Edit a markdown file, save, the index updates before you’ve Alt-Tab’d back to the overlay. This is impossible at 5M chunks; it’s trivial at 50.

When to switch to dense-only or a vector DB

flowchart TD
    A[Corpus size?] -->|< 1k chunks| B[Hybrid BM25 + dense
in-memory, hot-reload] A -->|1k - 100k| C[Hybrid + on-disk dense index
FAISS, sqlite-vss] A -->|> 100k| D[Dedicated vector DB
Qdrant, Weaviate] A -->|> 10M| E[Sharded ANN + filtering pipeline]

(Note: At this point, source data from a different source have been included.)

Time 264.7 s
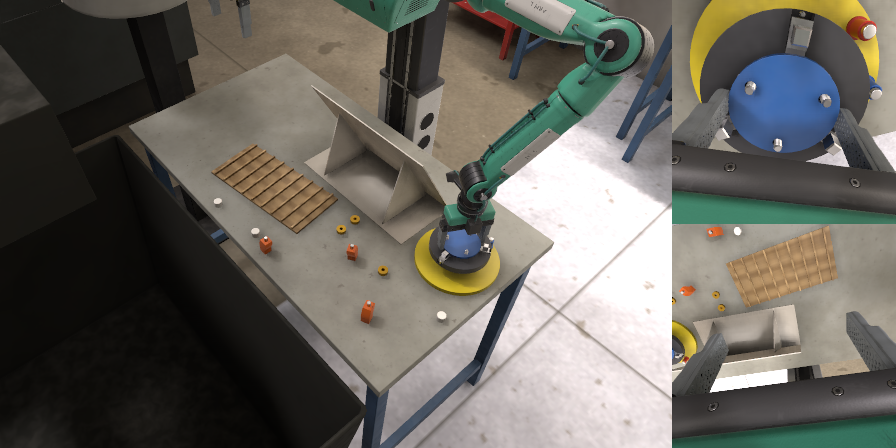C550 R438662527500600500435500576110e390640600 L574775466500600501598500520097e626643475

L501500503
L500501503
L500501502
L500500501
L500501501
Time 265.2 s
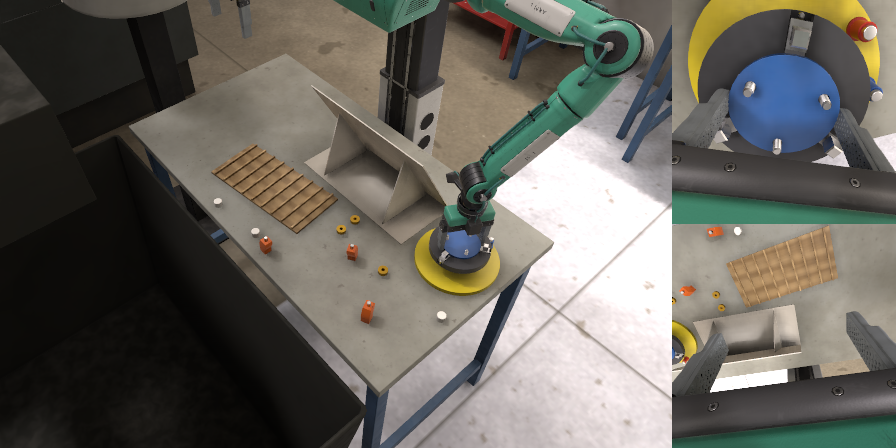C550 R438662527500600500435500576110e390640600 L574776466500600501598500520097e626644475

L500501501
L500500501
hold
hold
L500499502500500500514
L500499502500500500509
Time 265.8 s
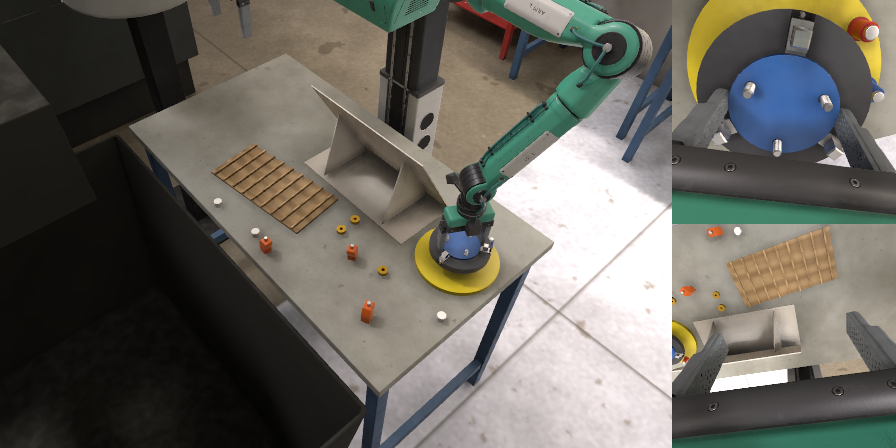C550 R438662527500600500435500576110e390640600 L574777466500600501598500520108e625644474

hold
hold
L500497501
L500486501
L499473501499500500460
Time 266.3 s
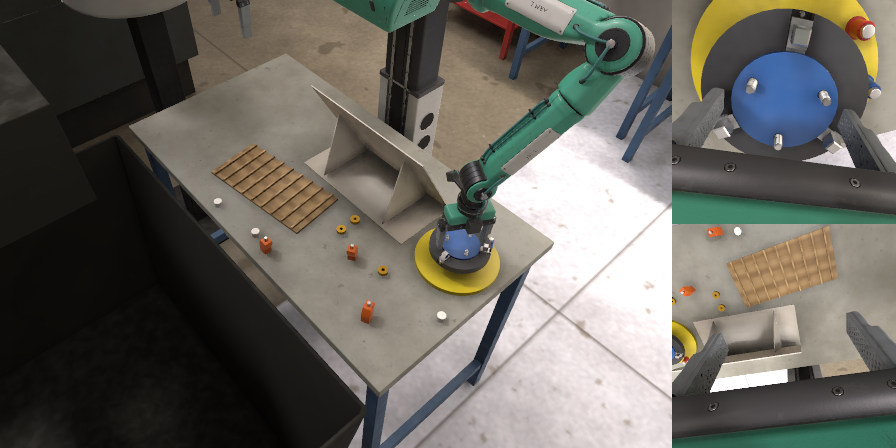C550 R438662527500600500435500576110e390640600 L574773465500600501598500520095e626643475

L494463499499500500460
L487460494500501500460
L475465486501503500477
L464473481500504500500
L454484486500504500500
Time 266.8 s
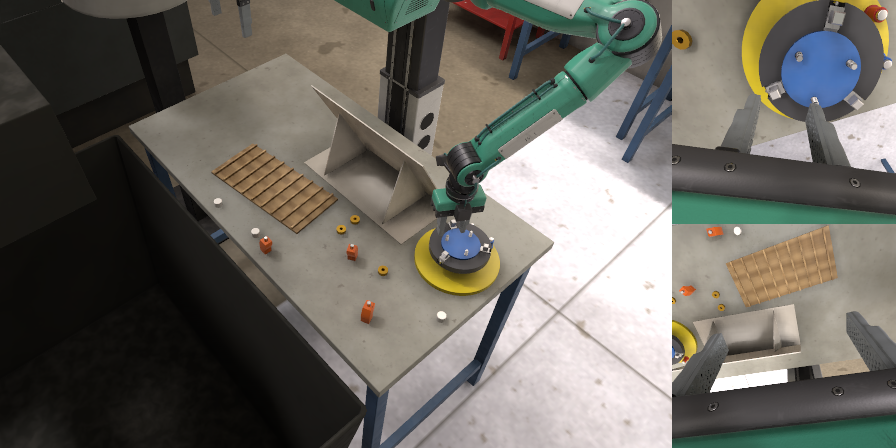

The threshold for needing a vector DB is much higher than the marketing implies. Below ~10k chunks, hybrid retrieval in process beats anything else on latency, cost, and operational complexity combined.

Things that didn’t make the cut

  • Cross-encoder re-ranker. Tested, added ~150ms and ~3% recall. Not worth it at this scale.
  • Query expansion. The LLM does this implicitly — adding it in retrieval was redundant noise.
  • Chunk overlap. Tried 20% overlap, made BM25 fire twice on the same content, hurt RRF. Pure non-overlapping chunks at sentence boundaries won.

TL;DR

For corpora under ~10k chunks:

  1. Use BM25 and dense embeddings. Each catches what the other misses.
  2. Merge with RRF, not weighted scores. Stop tuning weights.
  3. Keep everything in memory. Hot-reload on file change.
  4. Run embeddings locally. The 80MB model is enough.
  5. Resist the urge to add a vector DB. You don’t need it.

The whole rag_manager.py is ~200 lines including the watcher. Total p95 retrieval latency on my machine: 47ms.